A unanimous verdict of twelve makes it more probable than not that there will be at least one juror who does not think the law makes the alleged act an offense if there is not at least a 94% level of support in the community for acts of that kind being offenses.The key idea is that the jury system is not based on the assumption that the public from whom the jury is selected will be uniformly wise and skilled at jury duty. If it were, there would be no need for a jury of more than one.
Historical analysis indicates twelve was not just a "magic number", but a number arrived at through experience trying other sizes. The use of the number 15 for Scottish juries appears to be a legacy of that experimentation. And the ancient Athenians tried juries of 201 and sometimes 401.
Twentieth century "law office history" seems to hold that the size of the jury is to provide a "cross-section" of the public. In Williams v. Florida, 399 U.S. 78 (1970) the U.S. Supreme court sustained a state jury of less than twelve persons, finding that six was sufficient to provide a "cross-section". But from the experience of lawyers in jurisdictions where they have a choice of jury size, defendants usually choose twelve, which suggests a different dynamic, and that a jury of twelve provides a higher level of protection of rights, not just representation of diverse views.
Jury systems were established because the public could not trust the presiding officers of courts, the "bench", any more than they could trust the parties and their lawyers.
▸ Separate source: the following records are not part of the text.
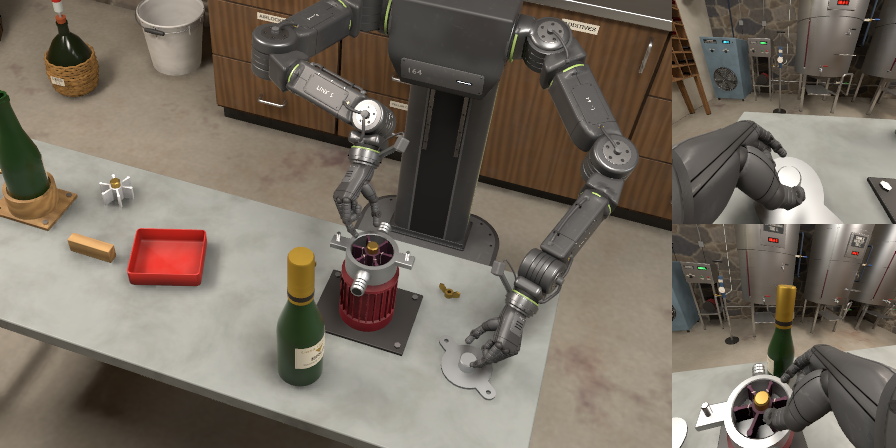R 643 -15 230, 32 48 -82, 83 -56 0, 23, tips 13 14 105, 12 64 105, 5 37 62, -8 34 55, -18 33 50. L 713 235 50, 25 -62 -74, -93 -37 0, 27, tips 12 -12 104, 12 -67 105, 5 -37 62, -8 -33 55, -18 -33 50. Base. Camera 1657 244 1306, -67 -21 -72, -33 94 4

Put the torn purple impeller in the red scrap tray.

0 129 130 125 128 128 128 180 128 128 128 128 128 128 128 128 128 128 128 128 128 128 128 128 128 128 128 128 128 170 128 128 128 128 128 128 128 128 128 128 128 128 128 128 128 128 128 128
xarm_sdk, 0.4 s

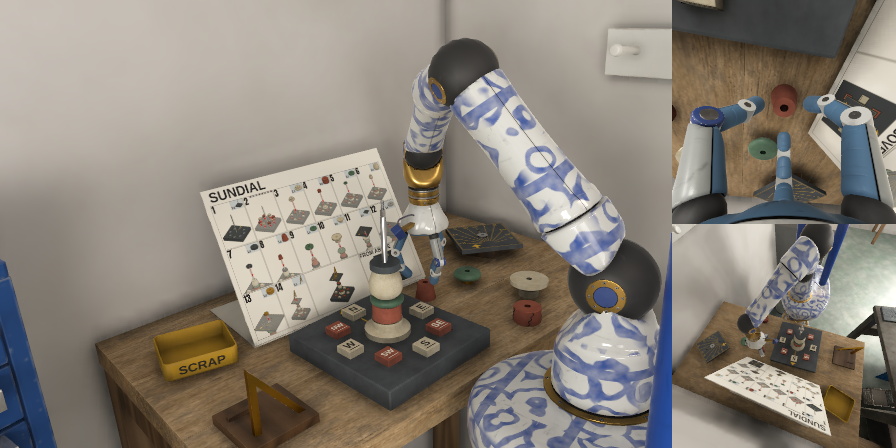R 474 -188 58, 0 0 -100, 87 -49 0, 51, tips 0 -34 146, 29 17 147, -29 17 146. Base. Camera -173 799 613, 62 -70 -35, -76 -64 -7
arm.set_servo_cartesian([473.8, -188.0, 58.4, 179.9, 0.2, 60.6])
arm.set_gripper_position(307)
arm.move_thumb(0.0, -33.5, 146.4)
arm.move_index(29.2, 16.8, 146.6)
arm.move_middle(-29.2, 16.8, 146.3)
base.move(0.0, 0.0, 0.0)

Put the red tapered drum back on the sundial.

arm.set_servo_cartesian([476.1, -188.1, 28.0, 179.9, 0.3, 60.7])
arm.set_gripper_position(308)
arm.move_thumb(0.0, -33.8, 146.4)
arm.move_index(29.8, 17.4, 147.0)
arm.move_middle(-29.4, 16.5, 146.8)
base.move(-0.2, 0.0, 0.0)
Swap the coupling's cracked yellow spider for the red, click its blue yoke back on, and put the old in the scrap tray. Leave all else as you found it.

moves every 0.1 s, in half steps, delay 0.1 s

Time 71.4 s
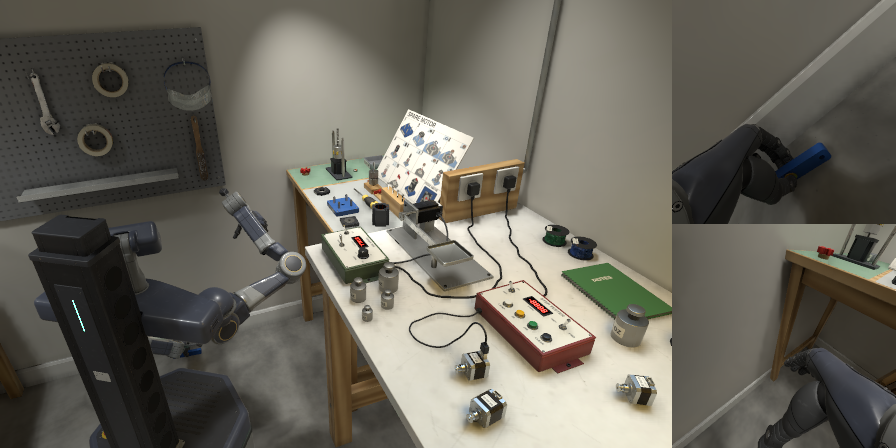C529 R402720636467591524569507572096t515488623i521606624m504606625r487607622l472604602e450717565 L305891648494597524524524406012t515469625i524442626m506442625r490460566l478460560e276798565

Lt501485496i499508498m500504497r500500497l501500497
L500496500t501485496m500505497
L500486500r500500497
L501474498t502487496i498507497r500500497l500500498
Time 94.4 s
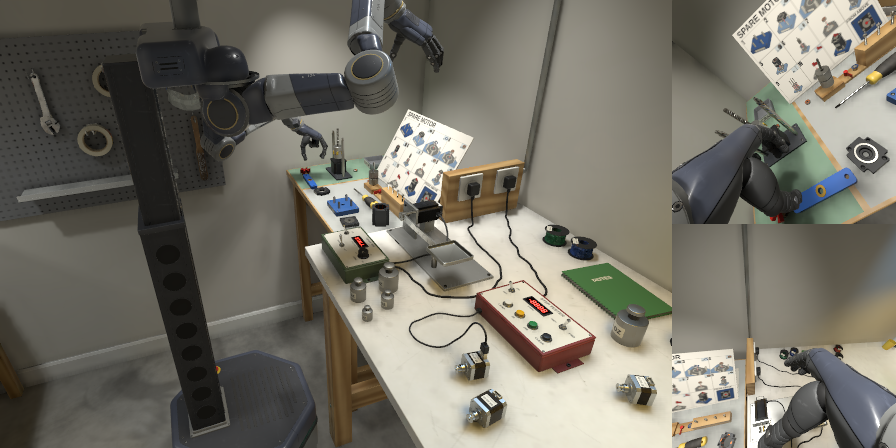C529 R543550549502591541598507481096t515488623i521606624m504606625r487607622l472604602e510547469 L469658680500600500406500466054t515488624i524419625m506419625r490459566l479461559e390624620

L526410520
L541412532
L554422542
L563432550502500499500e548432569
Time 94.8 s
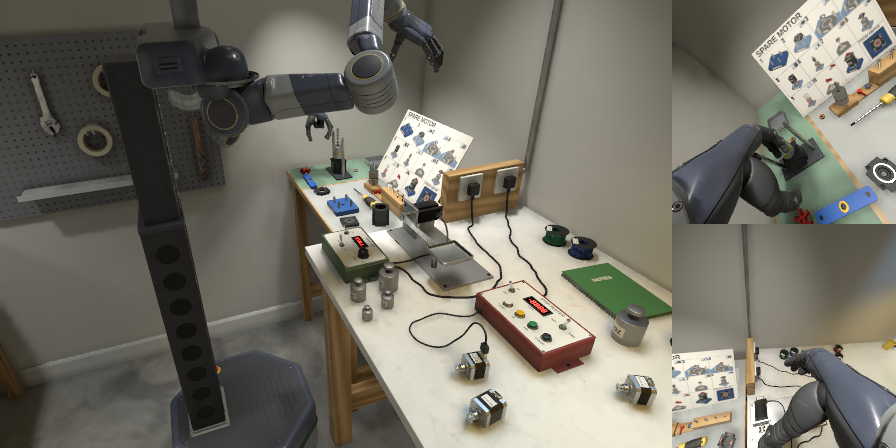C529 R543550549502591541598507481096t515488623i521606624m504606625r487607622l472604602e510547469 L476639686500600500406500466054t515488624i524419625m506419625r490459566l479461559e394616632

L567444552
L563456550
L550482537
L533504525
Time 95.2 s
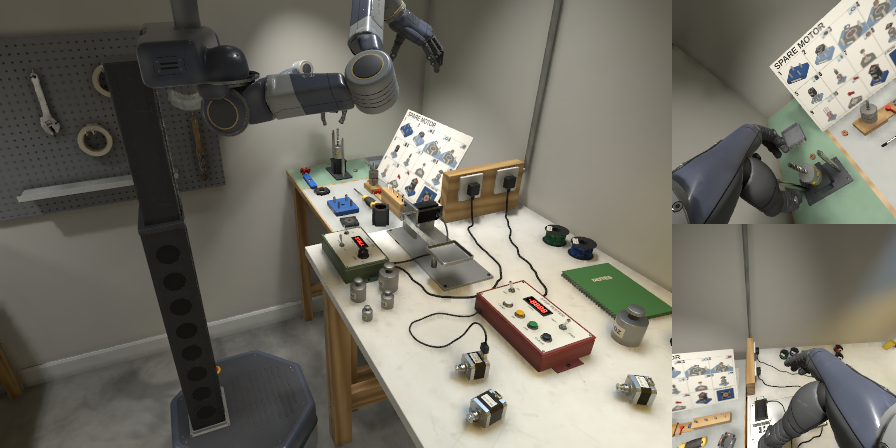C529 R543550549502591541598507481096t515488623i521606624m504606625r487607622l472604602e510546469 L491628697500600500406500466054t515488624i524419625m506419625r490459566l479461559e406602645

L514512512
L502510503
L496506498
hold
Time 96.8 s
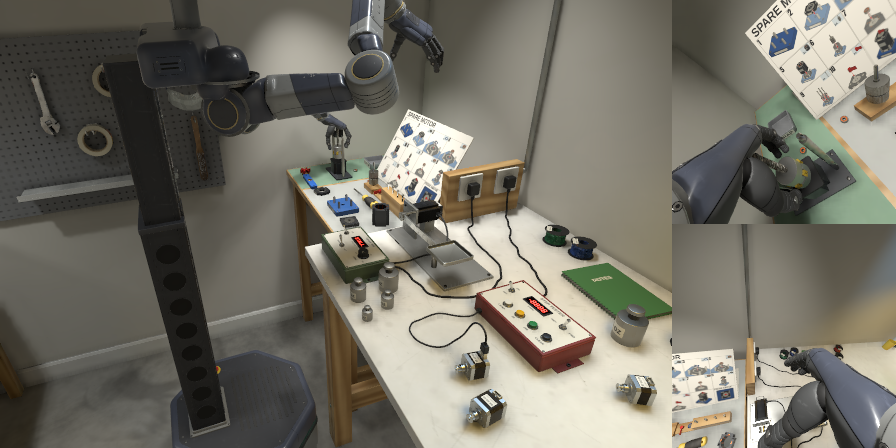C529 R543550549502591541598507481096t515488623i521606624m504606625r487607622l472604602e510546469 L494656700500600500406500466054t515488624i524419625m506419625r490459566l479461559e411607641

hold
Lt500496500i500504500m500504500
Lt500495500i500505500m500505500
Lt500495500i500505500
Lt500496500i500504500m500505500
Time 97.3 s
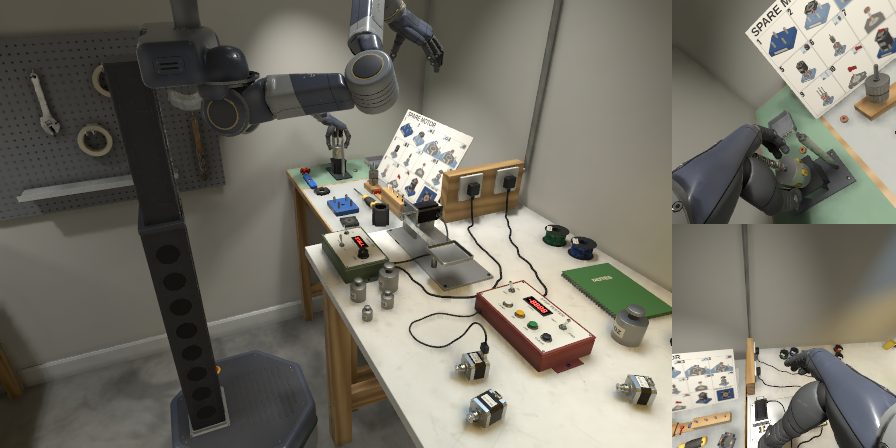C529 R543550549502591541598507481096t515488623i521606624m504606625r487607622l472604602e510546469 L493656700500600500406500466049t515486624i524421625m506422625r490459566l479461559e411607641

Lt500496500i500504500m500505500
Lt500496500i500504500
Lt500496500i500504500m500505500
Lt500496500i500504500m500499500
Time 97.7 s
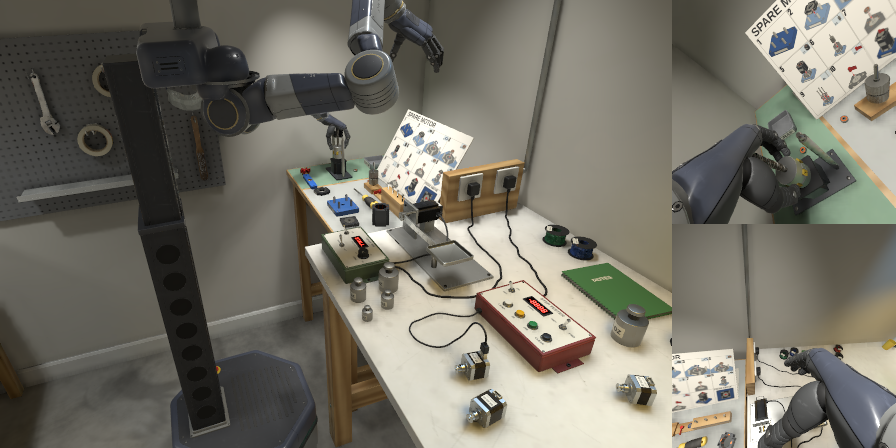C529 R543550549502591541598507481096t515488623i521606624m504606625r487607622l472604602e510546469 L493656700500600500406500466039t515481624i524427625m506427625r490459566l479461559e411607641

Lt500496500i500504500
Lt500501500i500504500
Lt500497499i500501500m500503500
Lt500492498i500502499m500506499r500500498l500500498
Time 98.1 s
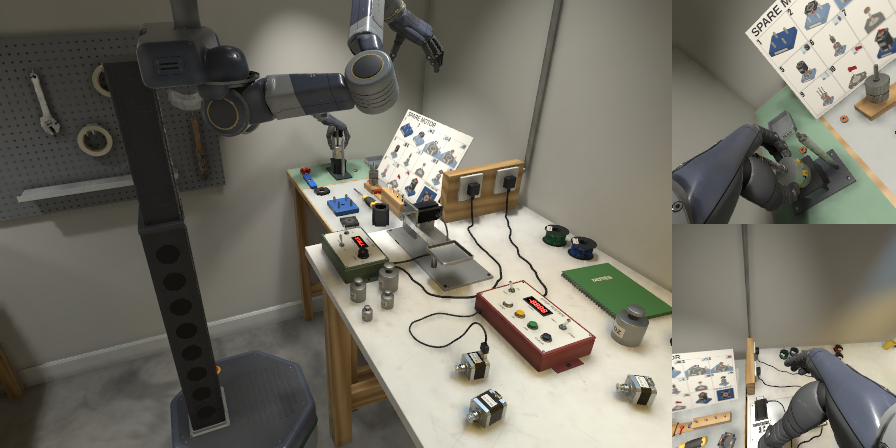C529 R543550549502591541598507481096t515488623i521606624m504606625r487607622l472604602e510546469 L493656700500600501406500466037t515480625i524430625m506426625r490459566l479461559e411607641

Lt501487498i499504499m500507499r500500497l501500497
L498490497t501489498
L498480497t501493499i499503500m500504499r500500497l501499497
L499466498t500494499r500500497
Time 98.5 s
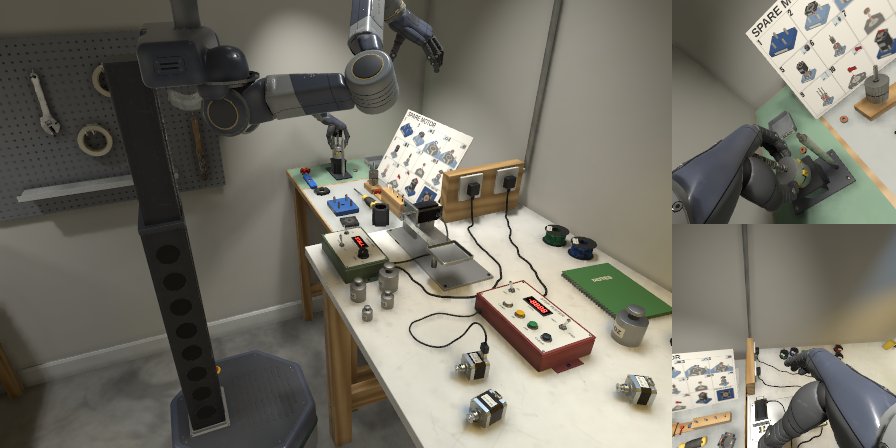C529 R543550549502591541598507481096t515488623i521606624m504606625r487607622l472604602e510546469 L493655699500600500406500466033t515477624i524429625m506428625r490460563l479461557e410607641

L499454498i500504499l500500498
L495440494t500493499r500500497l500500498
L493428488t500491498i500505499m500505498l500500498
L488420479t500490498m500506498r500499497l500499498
Juries were thought to be less susceptible to being corrupted because they are assembled at random and serve for too brief a period of time to be easily compromised. On the other hand, juries composed of randomly selected citizens were also not as expert in deciding legal questions, and if they are not called to jury duty often enough to gain experience, the system has to rely on the attributes they bring with them from their ordinary lives. Justice systems tend to hold visions of things like a "reasonable man", an "ideal judge", or an "ideal juror". If any random selection of jurors drew nothing but ideal jurors, willing and able to exercise sound judgment and perceive the attempts to deceive them, so that they never render a verdict that would be a miscarriage of justice, then there would be little controversy about either using juries to bring verdicts, or the size of them. The system does not and can not depend on every citizen in the jury pool being ideal jurors, but it can work if a sufficiently large proportion of that pool are "adequate" in their judicial attributes, sufficiently resistant to miscarriages of justice, and the jury size is large enough to make it sufficiently likely that at least one such adequate juror will be selected, and, in a criminal case, the verdict is required to be unanimous.
Consider the formula
nj = rwhere n is the proportion of the population from which the jury is drawn who don't know or care how to be good jurors, j is the number of jurors in a jury, and r is the conviction rate.
Let's look at an array of several values of n, j, and r:
If the values of n can be taken as the proportion of the jury pool who does not take its jury duty seriously, then 1 - n are the proportion of those who do. That means for the jury system to render justice, for a jury of 6 we need to educate at least 11% (1 - .89) of the population to be good jurors, whereas for a jury of 12, we only have to educate 6% (1 -.94). In other words, the number of jurors required to make a jury can make all the difference between whether our efforts at public education are feasible. Reaching 11% is not just twice as difficult as 6%. It is likely to be 100 times as difficult. If civic education is not sufficiently productive of adequate jurors, then the remedy might be to increase the size of juries, perhaps to a number well beyond 12.
The historical background for the 12-person jury lies in English common law, where crimes were not in general defined by statutes, but by custom and tradition. Therefore, a jury was not just deciding whether the accused actually did the deed, but whether the deed itself was a crime. Without doing a mathematical analysis, their experience would tend toward a system in which there was at least 94% community support for a deed of a certain kind being a crime, if only to avoid public protests from those who did not support that.
The remaining challenge, then, is to prevent voir dire from being conducted in a way that strikes the few good jurors. To the extent the prosecution can identify them, the number of strikes it gets is sufficient to get juries that would convict a ham sandwich.
Going further back historically, the model for the English grand jury that developed in the 12th and 13th centuries was the Hebrew סַנְהֶדְרִין sanhedrin, which was itself modeled during the time of Greek domination on the Greek συνέδριον, synedrion, "sitting together," hence "assembly" or "council". It consisted of twenty-three men appointed from every major city in the land of Israel. The Mishnah arrived at the number twenty-three based on an exegetical derivation: It must be possible for a "community" to vote for both conviction and exoneration (Numbers 35:24-5). The minimum size of a "community" is 10 men (Numbers 14:27). One more is required to achieve a majority (11–10), but a simple majority cannot convict (Exodus 23:2), and so an additional judge is required (12–10). Finally, a court should not have an even number of judges to prevent deadlocks; thus 23, which became the number for a grand jury. The English reduced this to a petit (small) jury of a minimum of 12 that had to swear they believed the defendant's oath, in a system called compurgation, and later to render a verdict (from Latin veredictum, "to say the truth"). That led to the requirement for a 12-person trial jury that had to be unanimous, at least in criminal cases.